Years ago, since the early 2000s, institutional investors (such as big super funds) started to integrate ESG principles into all their investment strategies and procedures. Wholesale investors (financial planners and their dealer groups and platforms) struggled to follow suit, except through their big balanced fund managers who were able to emulate the super funds. And, for the third, retail segment, (direct investor) market, it is still pretty much up to the individual to develop a cake-mix of investments which includes ESG principles.

  • What is helping the retail and wholesale investors now is the proliferation of smart-beta and other specialist ETFs which may, or may not, incorporate ESG to a greater, or lesser, extent.

    Against that background, BetaShares, the largest ETF provider in Australia by number of ETF options in this market (and third-largest in Australia by total assets), held a media briefing including two of its supporters: Morgan Stanley and Future Super in Sydney last week.

    Alex Vynokur, BetaShares chief executive, said: “We’ve seen a notable rise in demand for responsible investments across all segments of the market, including institutional investors, advisers and individual investors.

    “It appears the millennial segment of clients may be the most natural fit for ethical products, with a particularly high level of interest emanating from younger investors. In saying that, demand is strong across the board, and we additionally see a number of investors from earlier generations seeking to invest according to a set of responsible investment principles.”

    According to the latest data from the Responsible Investment Association Australasia, as of December 2016, ethical funds in Australia managed $69.9 billion. The association’s figures also indicate that ethical funds’ AUM grew by 26 per cent annually over the 10 years to end 2016, which compares to 9 per cent annual growth recorded by the broader Australian funds management industry.

    But these figures are rubbery. They have no regard for the integrated and overlay-mandated ESG strategies of big funds, which make up more than one-third of the Australian super industry. They represent only the more-easily defined “ethical”, “responsible” or “ESG” options among for-profit and not-for-profit funds and fund managers.

    As an aside, “ethical” fund managers do not always rate well with the international ratings firms which have grown up to add some further sophistication to the investment process or style. For instance, many sign up to the international UNPRI principles but, according to consulting firms such as Mercer, which probably leads the way globally in this regard, they pay lip service to integrating ESG across their processes.

    And there-in lies the rub. There remains a host of definitional issues for the funds management industry to come to terms with – both at the top-down level of comparing “ethical” with “responsible” and the more broadly acceptable institutional focus of “ESG” – and the issues surrounding what constitutes a “good”, “clean” or “well-governed” company.

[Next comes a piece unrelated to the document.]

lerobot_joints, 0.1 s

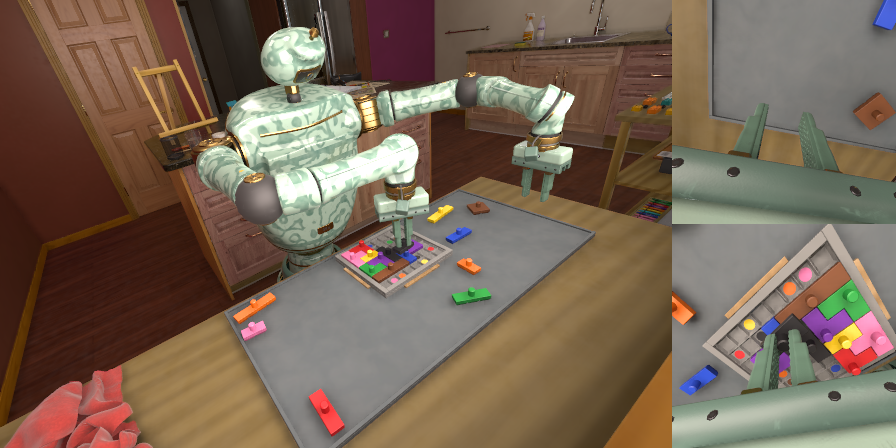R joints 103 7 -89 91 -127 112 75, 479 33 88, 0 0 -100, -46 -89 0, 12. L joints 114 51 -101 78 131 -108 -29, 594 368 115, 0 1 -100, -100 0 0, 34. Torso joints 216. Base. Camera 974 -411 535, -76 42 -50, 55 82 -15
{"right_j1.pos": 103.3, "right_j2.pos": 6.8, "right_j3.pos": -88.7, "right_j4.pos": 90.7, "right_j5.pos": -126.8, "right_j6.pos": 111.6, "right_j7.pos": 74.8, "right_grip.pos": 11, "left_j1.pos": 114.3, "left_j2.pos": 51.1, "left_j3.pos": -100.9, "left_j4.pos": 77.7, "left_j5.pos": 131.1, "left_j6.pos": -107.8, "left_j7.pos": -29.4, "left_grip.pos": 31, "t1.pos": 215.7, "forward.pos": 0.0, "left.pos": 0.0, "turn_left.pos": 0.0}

    Vynokur said that as responsible investing became more mainstream, the specific methodologies used by investment strategies were increasingly important in investors’ decision-making processes. In the broadest sense, he said, “ethical and sustainable” investments were labels used by asset managers to identify that the constituents of a portfolio had been selected for reasons other than those that were solely economic. However, as the industry had grown, investors were now faced with products using a wide range of methodologies to select their holdings. “Before we launched our latest ethical ETF, the Australian Sustainability Leaders ETF (ASX code: FAIR), we took into consideration the current concerns of responsible investors”, he said.

    “It was critical for us to develop something with broad eligibility criteria. For example, while environment concerns remain core to the screens we use, we added a substantial number of other filtering criteria to FAIR, including the need for gender diversity at a board level and ensuring that businesses were not involved in activities like gambling, payday lending, or selling tobacco, to name a few.”